Assessing distribution of Didemnum vexillum in Scotland using environmental DNA

Introduction

Non-indigenous species (NIS) represent one of the main threats to marine biodiversity and the maritime economy (Invasive Alien Species (cbd.int); Williams et al., 2010; Tillin et al., 2020). In the North-East Atlantic region, the strategic monitoring of marine NIS is carried out by individual countries to fulfil obligations under the international agreements such as The Convention for the Protection of the Marine Environment of the North-East Atlantic (OSPAR Convention) and the number of new marine NIS introductions is used as a common indicator (Non-Indigenous Species Thematic Assessment (ospar.org)). In United Kingdom, NIS monitoring is limited to data sets originating from existing monitoring schemes that focus on the assessment of the biological and chemical status of the UK coastal waters (Stebbing et al., 2014, 2016), a range of voluntary recording schemes (such as Seasearch), and short term research projects run by academic research groups, governmental and non-governmental organizations. This approach leads to data sets which are liable to under- or over-represent certain marine NIS introductory pathways and species and are therefore not adequate to accurately describe the environmental status of the seas. In Scotland, gaps in marine NIS monitoring gaps have been outlined in the most recent Scotland’s Marine Assessment (Moffat et al., 2020).

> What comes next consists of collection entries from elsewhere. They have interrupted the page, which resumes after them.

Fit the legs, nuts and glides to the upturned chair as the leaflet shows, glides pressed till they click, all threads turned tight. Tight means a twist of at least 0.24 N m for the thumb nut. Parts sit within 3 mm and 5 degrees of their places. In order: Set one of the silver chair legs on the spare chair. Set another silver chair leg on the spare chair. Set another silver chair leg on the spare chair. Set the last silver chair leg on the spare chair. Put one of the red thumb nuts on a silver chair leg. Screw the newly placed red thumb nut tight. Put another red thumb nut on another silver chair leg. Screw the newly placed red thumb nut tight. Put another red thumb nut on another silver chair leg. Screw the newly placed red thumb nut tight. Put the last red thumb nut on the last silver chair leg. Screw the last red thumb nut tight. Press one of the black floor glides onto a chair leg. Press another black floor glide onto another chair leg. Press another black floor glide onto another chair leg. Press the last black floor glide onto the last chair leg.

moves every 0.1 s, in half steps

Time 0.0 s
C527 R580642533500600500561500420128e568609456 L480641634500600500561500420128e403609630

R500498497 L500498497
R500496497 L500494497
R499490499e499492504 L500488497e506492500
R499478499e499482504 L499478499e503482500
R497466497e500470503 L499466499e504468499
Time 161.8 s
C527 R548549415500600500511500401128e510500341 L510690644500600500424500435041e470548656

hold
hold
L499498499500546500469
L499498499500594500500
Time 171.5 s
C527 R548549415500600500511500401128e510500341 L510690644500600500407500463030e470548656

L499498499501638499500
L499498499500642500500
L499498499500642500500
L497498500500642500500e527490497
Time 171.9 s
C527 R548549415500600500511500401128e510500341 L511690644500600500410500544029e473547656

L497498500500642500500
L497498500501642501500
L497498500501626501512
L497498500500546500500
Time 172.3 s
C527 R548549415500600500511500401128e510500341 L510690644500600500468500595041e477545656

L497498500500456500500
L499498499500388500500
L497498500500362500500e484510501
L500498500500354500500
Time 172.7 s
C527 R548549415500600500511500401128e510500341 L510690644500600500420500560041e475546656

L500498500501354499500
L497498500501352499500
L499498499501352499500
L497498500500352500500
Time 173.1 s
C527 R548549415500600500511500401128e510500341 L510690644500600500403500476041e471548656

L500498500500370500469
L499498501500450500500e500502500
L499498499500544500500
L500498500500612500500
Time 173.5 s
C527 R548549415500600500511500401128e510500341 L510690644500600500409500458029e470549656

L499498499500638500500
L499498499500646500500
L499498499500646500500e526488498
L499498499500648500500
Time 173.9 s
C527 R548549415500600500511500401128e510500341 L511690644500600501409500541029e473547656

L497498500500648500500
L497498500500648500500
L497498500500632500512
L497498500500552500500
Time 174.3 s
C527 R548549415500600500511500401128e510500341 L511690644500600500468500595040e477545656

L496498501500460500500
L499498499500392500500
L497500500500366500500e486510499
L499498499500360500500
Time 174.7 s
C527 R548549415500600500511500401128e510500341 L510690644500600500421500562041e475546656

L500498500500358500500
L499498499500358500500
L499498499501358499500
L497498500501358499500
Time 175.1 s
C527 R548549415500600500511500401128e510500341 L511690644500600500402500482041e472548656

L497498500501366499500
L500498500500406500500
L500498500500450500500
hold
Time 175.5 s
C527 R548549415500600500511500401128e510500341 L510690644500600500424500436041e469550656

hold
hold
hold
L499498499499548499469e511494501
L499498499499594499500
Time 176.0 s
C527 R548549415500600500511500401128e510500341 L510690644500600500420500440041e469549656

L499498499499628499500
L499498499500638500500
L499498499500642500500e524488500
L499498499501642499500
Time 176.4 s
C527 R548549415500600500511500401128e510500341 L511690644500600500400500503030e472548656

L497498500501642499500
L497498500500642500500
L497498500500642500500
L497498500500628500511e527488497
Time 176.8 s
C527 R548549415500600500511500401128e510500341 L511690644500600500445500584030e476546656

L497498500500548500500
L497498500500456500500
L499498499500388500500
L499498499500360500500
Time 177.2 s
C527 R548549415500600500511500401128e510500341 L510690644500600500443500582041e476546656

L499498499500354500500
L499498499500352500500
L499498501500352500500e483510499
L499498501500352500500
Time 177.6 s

To address the gap, a workshop was organized to bring together the main governmental and non-governmental organizations that deliver marine NIS monitoring in the United Kingdom. The aim of the workshop was to assess each organization’s capabilities to deliver NIS monitoring (Wood et al., 2020). The findings revealed that much of the INNS surveillance data in United Kingdom is derived from limited number of rapid assessment surveys (RAS) of NIS hotspots, such as recreational marinas, and consist of detailed visual inspections of man-made structures such as pontoons, ropes, fenders and similar (for example, Nall et al., 2015; Hurst, 2016). RASs continue to be invaluable for long term monitoring of NIS (Kakkonnen et al., 2019), however they are difficult to scale up spatially, or maintain over a prolonged period, and rely on the expertise of trained personnel to identify NIS using morphological features. To overcome the constraints associated with RASs, the workshop attendees discussed options for incorporation of DNA-based tools to NIS monitoring (Wood et al., 2020). Due to the ability to scale up sampling over large geographic regions, the use of environmental DNA (eDNA) has been considered by numerous countries to augment traditional NIS surveys as part of a risk-based targeted monitoring of NIS hotspots (for example Puntila et al., 2013; Andersen et al., 2014; Abbott et al., 2021). The detection of marine NIS eDNA in water samples, sediment, or hard surface scrapings has proved to be a rapid and powerful monitoring approach (for example, Holman et al., 2019; Rey et al., 2019; Wood et al. 2019; LeBlanc et al., 2020). However, well-designed pilot studies are still needed to fully understand both the feasibility of rolling out such surveys across larger geographical scales and to identify any potential constrains when using the outcome of eDNA-based monitoring in the context of government and regulatory decision making.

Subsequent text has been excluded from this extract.